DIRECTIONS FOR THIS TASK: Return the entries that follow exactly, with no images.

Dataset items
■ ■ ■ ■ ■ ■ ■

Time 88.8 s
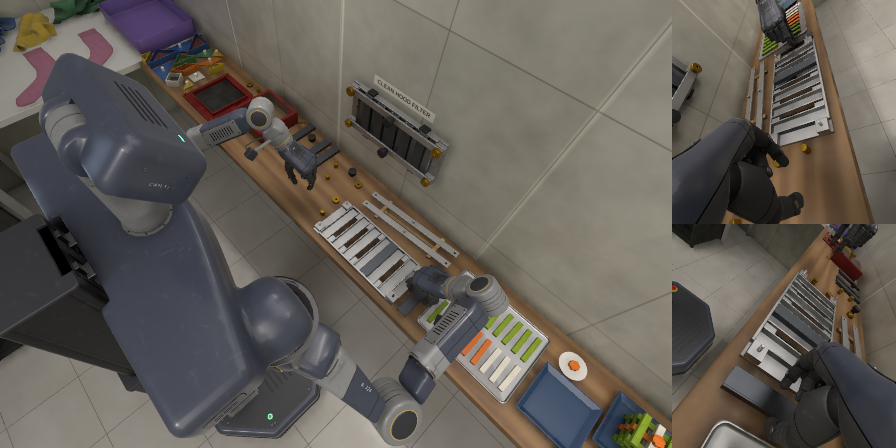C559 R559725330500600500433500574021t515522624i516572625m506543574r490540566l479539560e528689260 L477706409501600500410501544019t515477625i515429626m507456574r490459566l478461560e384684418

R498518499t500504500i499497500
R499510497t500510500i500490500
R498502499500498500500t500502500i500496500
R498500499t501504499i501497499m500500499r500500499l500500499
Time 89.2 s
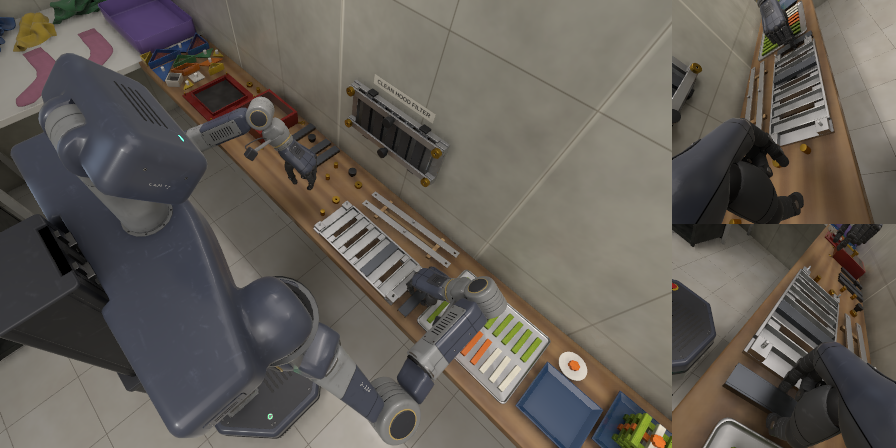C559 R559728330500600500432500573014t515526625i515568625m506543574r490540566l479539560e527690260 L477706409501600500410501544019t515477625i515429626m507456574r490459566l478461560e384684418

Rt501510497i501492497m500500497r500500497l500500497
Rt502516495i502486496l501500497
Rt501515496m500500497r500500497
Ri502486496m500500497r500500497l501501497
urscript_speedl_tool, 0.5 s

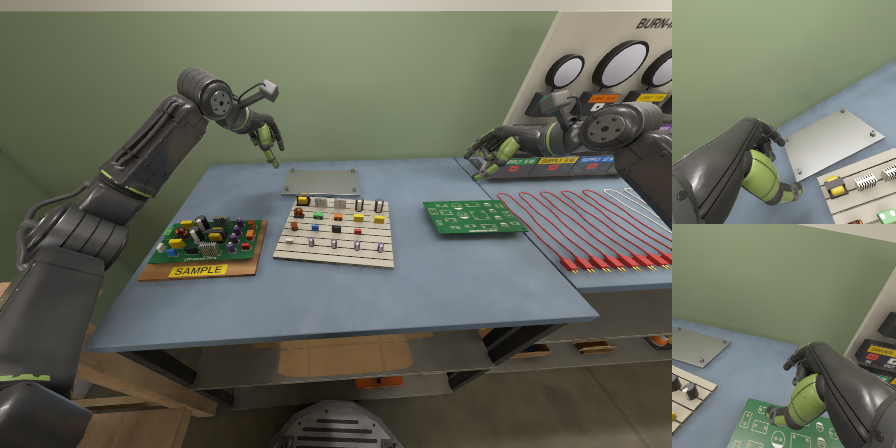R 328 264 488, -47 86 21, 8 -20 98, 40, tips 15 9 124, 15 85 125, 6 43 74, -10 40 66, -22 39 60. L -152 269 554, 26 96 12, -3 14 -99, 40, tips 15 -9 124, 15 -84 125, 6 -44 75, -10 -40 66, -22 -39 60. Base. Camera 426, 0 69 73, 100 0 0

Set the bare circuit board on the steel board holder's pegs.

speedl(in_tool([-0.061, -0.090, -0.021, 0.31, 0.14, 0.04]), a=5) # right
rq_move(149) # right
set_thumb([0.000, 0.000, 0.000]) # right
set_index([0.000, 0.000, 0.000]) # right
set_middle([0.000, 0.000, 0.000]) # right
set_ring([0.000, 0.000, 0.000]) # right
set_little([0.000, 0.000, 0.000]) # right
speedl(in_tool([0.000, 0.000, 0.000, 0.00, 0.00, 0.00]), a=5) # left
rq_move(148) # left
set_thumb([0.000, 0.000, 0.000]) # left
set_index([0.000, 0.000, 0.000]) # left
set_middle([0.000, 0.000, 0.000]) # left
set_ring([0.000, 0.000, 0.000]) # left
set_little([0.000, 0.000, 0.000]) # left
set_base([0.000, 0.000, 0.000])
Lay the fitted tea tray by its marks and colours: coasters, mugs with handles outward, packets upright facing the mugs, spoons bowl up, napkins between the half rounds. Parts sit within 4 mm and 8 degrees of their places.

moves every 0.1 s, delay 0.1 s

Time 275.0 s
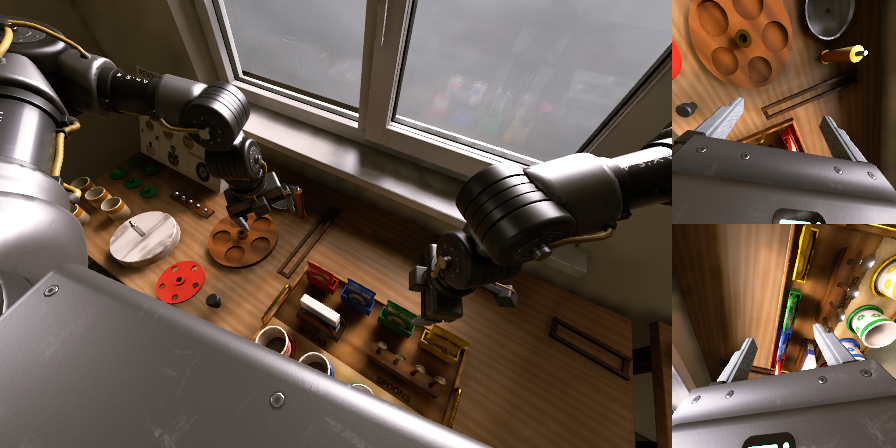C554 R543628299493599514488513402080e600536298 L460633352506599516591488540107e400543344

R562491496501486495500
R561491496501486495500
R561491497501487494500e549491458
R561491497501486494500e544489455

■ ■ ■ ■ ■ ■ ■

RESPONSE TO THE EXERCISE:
Time 88.8 s
C559 R559725330500600500433500574021t515522624i516572625m506543574r490540566l479539560e528689260 L477706409501600500410501544019t515477625i515429626m507456574r490459566l478461560e384684418

R498518499t500504500i499497500
R499510497t500510500i500490500
R498502499500498500500t500502500i500496500
R498500499t501504499i501497499m500500499r500500499l500500499
Time 89.2 s
C559 R559728330500600500432500573014t515526625i515568625m506543574r490540566l479539560e527690260 L477706409501600500410501544019t515477625i515429626m507456574r490459566l478461560e384684418

Rt501510497i501492497m500500497r500500497l500500497
Rt502516495i502486496l501500497
Rt501515496m500500497r500500497
Ri502486496m500500497r500500497l501501497
urscript_speedl_tool, 0.5 s

R 328 264 488, -47 86 21, 8 -20 98, 40, tips 15 9 124, 15 85 125, 6 43 74, -10 40 66, -22 39 60. L -152 269 554, 26 96 12, -3 14 -99, 40, tips 15 -9 124, 15 -84 125, 6 -44 75, -10 -40 66, -22 -39 60. Base. Camera 426, 0 69 73, 100 0 0

Set the bare circuit board on the steel board holder's pegs.

speedl(in_tool([-0.061, -0.090, -0.021, 0.31, 0.14, 0.04]), a=5) # right
rq_move(149) # right
set_thumb([0.000, 0.000, 0.000]) # right
set_index([0.000, 0.000, 0.000]) # right
set_middle([0.000, 0.000, 0.000]) # right
set_ring([0.000, 0.000, 0.000]) # right
set_little([0.000, 0.000, 0.000]) # right
speedl(in_tool([0.000, 0.000, 0.000, 0.00, 0.00, 0.00]), a=5) # left
rq_move(148) # left
set_thumb([0.000, 0.000, 0.000]) # left
set_index([0.000, 0.000, 0.000]) # left
set_middle([0.000, 0.000, 0.000]) # left
set_ring([0.000, 0.000, 0.000]) # left
set_little([0.000, 0.000, 0.000]) # left
set_base([0.000, 0.000, 0.000])
Lay the fitted tea tray by its marks and colours: coasters, mugs with handles outward, packets upright facing the mugs, spoons bowl up, napkins between the half rounds. Parts sit within 4 mm and 8 degrees of their places.

moves every 0.1 s, delay 0.1 s

Time 275.0 s
C554 R543628299493599514488513402080e600536298 L460633352506599516591488540107e400543344

R562491496501486495500
R561491496501486495500
R561491497501487494500e549491458
R561491497501486494500e544489455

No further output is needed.